O Globo, n. 31569, 12/01/2020. Opinião, p. 2

Uma autocrítica necessária

Merval Pereira


O ex-senador e ex-ministro da Educação Cristovam Buarque sempre foi “um estranho no ninho” da política brasileira, sem se ligar a grupos sectários, nem ter medo de fazer críticas corporativas quando considerava necessário. Foi governador de Brasília e saiu do PT depois de ter sido demitido do Ministério da Educação por telefone, foi para o PDT e hoje está no Cidadania, antigo PPS.

Sempre na esquerda, nunca cedeu ao populismo nem ao radicalismo político. Por isso, é capaz de fazer uma autocrítica tão necessária à esquerda brasileira. É o que faz no e-book “Por que falhamos”, desenvolvido a partir de um convite da Universidade de Oxford para que fizesse uma análise das razões que levaram Bolsonaro à Presidência da República. A versão em inglês sairá em fevereiro com o título “How the left elected the right in Brazil” (“Como a esquerda elegeu a direita no Brasil”).

Para começar, ele dá razão ao ministro Paulo Guedes, colocando na mesma definição de democratas-progressistas os presidentes que governaram o país nos últimos 26 anos. “Apesar de partidos, ideologias e comportamentos diferentes, Itamar, Cardoso, Lula, Dilma e Temer vêm do mesmo grupo que lutou contra a ditadura e defendeu posições progressistas, em graus diferentes, na economia, na sociedade e nos costumes”.

Nesse período, que para ele poderia ter sido a “República dos Sonhos” e “acabou em pesadelo”, o Brasil “manteve a democracia, respeitou os direitos humanos, ampliou sua presença internacional, implantou programas de assistência com generosidade para a parcela mais pobre, conquistou e preservou a estabilidade monetária”.
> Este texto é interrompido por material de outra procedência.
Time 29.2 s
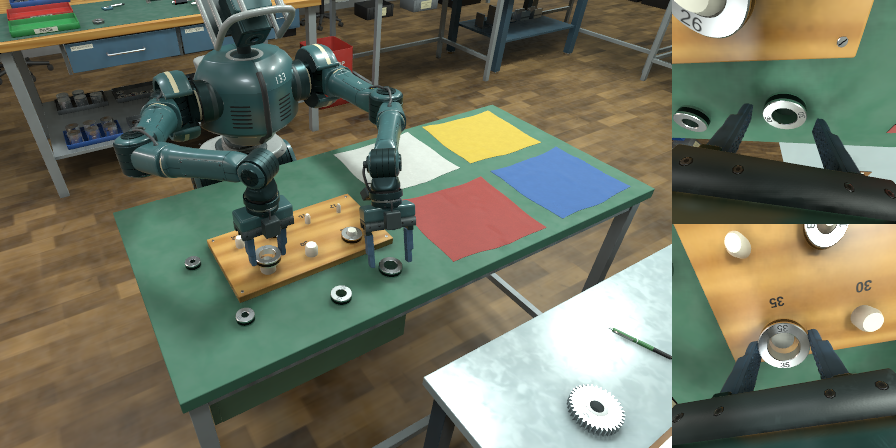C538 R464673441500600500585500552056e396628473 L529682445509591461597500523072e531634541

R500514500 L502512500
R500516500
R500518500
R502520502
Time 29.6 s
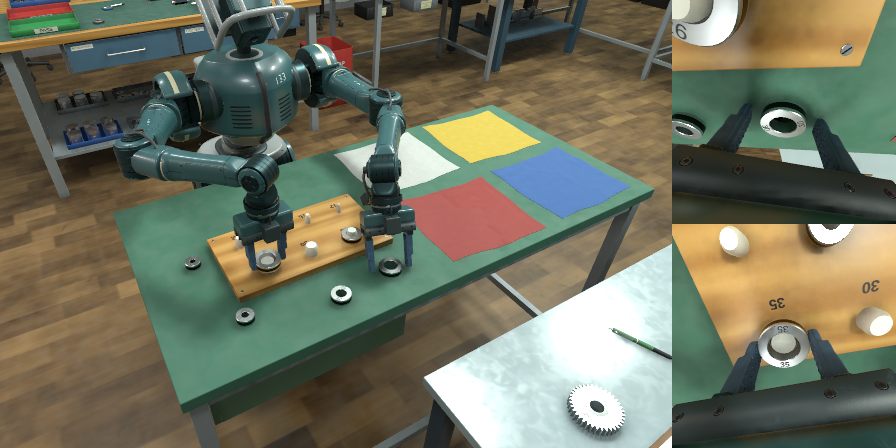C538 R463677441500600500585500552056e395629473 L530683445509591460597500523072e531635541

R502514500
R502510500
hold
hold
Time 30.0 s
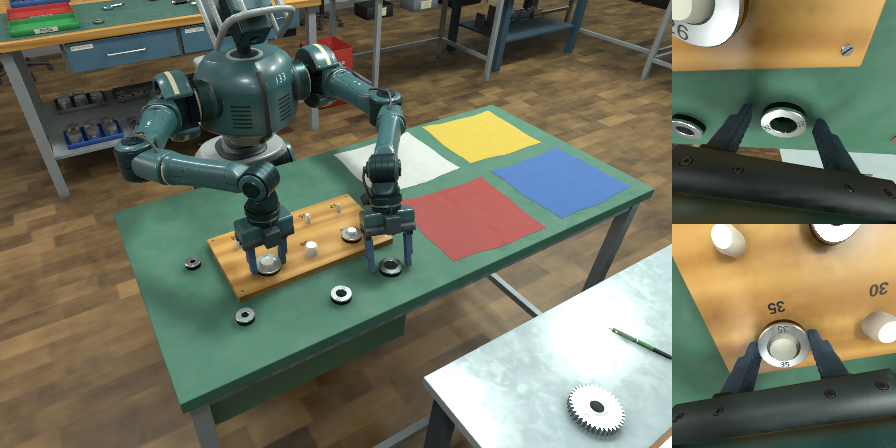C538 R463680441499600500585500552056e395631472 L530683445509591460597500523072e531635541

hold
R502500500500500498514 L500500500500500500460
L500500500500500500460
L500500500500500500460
Cristovam aponta os diversos erros cometidos, mas destaca o “erro mais visível para a opinião pública”: cair na corrupção, tanto no comportamento quanto nas prioridades. “Abandonamos fins revolucionários e adotamos meios corruptos, trocando prioridades básicas, como escolas por estádios, para atender ao gosto imediatista e eleitoral da sociedade e também para receber propinas nessas construções. Fizemos isso para atender a promiscuidade entre nossos governos e empreiteiras e permitir o roubo de dinheiro público para financiar campanhas eleitorais ou enriquecer pessoas, muitas delas de nosso bloco democrata-progressista, mas também corruptas”. Cristovam Buarque vê como consequência a perda da bandeira da ética e da confiança da população. “Sobretudo porque antes representávamos e nos apresentávamos como a reserva moral na política e prometíamos ser diferentes do comportamento dos políticos corruptos anteriores”.
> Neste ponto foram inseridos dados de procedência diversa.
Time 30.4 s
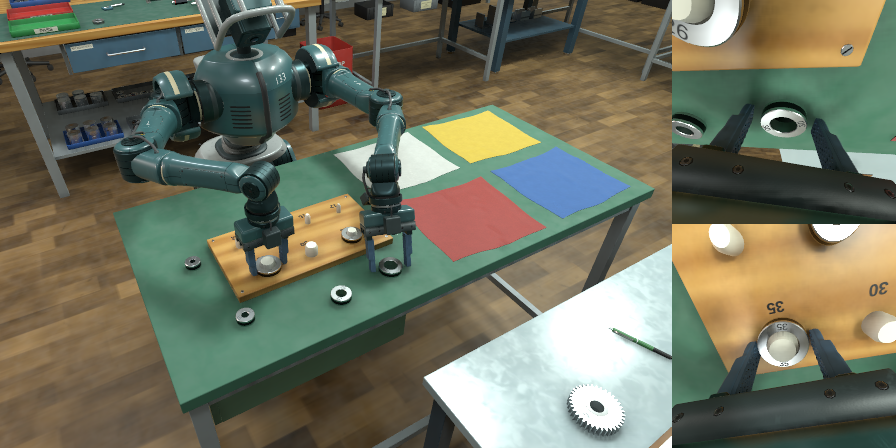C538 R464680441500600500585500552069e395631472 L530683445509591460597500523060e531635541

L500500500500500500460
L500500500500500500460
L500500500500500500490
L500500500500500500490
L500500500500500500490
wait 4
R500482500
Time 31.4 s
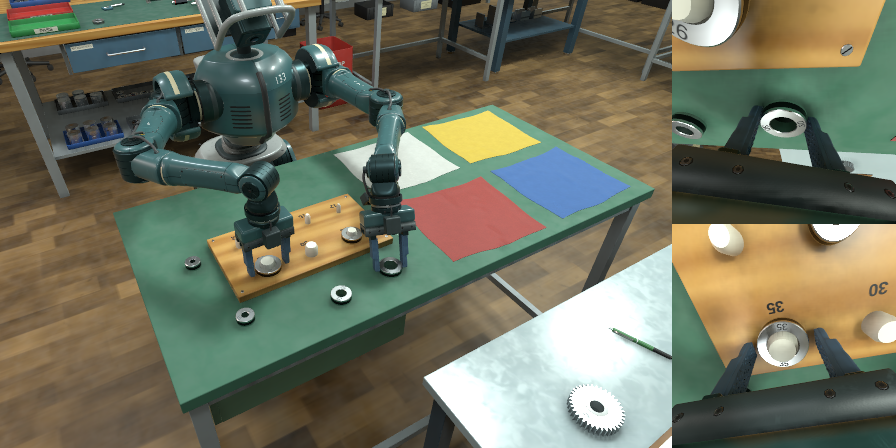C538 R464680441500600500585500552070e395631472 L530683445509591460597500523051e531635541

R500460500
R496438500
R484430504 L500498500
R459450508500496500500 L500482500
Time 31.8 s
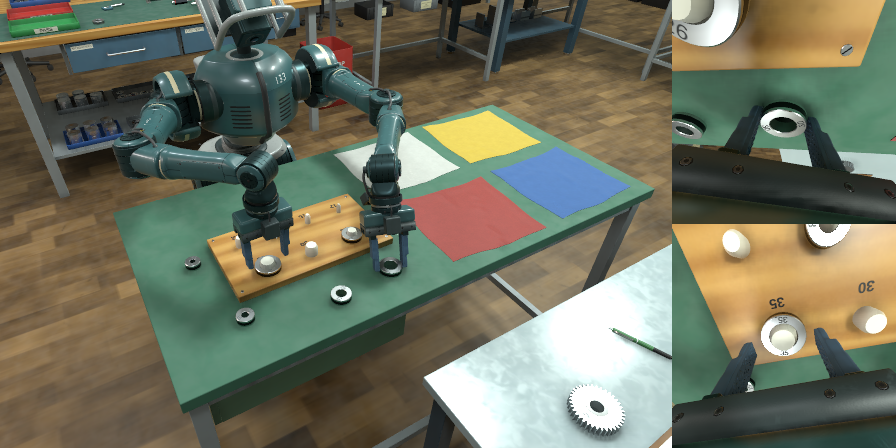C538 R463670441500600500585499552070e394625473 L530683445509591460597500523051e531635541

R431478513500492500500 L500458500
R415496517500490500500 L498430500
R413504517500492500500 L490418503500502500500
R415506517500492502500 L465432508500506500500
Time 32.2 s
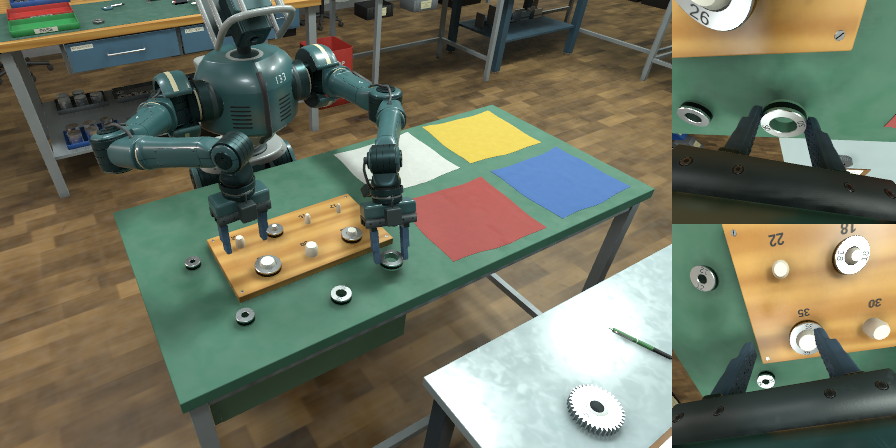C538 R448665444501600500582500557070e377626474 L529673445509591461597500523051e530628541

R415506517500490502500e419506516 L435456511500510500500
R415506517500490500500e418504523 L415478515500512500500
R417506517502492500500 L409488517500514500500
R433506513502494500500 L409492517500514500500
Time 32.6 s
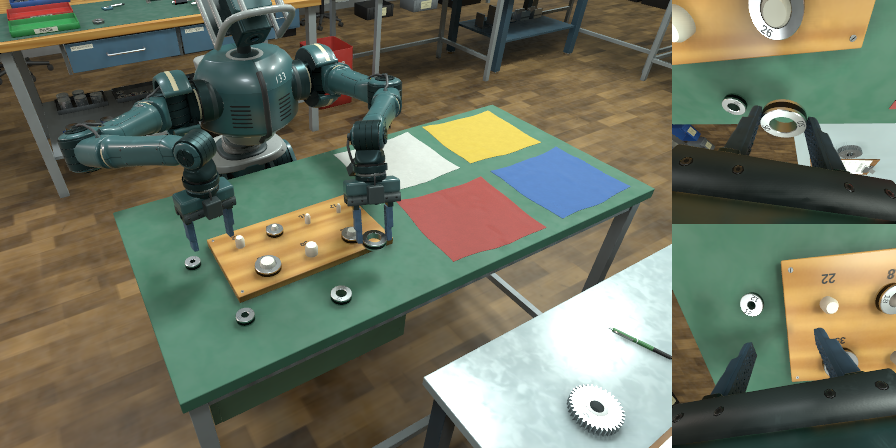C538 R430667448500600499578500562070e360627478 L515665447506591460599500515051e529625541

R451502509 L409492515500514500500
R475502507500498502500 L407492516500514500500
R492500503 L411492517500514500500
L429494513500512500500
Essa situação, escreve Cristovam Buarque, desmoralizou os líderes, degradou o Estado, trouxe a recessão, o desemprego e a violência “que permitiram à direita fazer o discurso de honestidade que o povo deseja. Entregamos à direita o discurso da ética, do emprego, da segurança, do crescimento, do valor da moeda”.
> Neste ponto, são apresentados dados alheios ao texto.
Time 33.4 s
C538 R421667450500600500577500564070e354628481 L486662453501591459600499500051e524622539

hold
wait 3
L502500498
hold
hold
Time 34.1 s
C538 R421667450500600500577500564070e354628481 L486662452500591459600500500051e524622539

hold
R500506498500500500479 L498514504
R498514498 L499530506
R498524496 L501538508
Cristovam Buarque cita escritor espanhol Jorge Semprún —“Nossa geração não está preparada para se recuperar do fracasso da União Soviética” — para dizer que “a nossa, no Brasil, ainda menos para se recuperar do fracasso dos governos que se sucederam entre 1992 e 2018”.

Admite que começa a sofrer “constrangimentos por termos um governo, escolhido pelo voto, que nos leva ao isolamento no cenário internacional. Sinto constrangimento, como democrata-progressista, por não termos oferecido ao eleitor uma alternativa de governo confiável para levar nosso povo na direção do futuro desejado e compatível com a marcha dos tempos atuais”.

Cristovam admite que o eleitor “fez essa trágica escolha como recusa aos governos que defendi e dos quais participei. O que me leva a perguntar em que erramos, a ponto de empurrarmos o eleitor ao gesto desesperado de optar pelo atual governo para fugir de nós, mesmo que isso sacrifique nosso povo e o Brasil ao longo de anos”. E conclui que “não estivemos à altura do desafio que a história e os eleitores nos ofereceram”.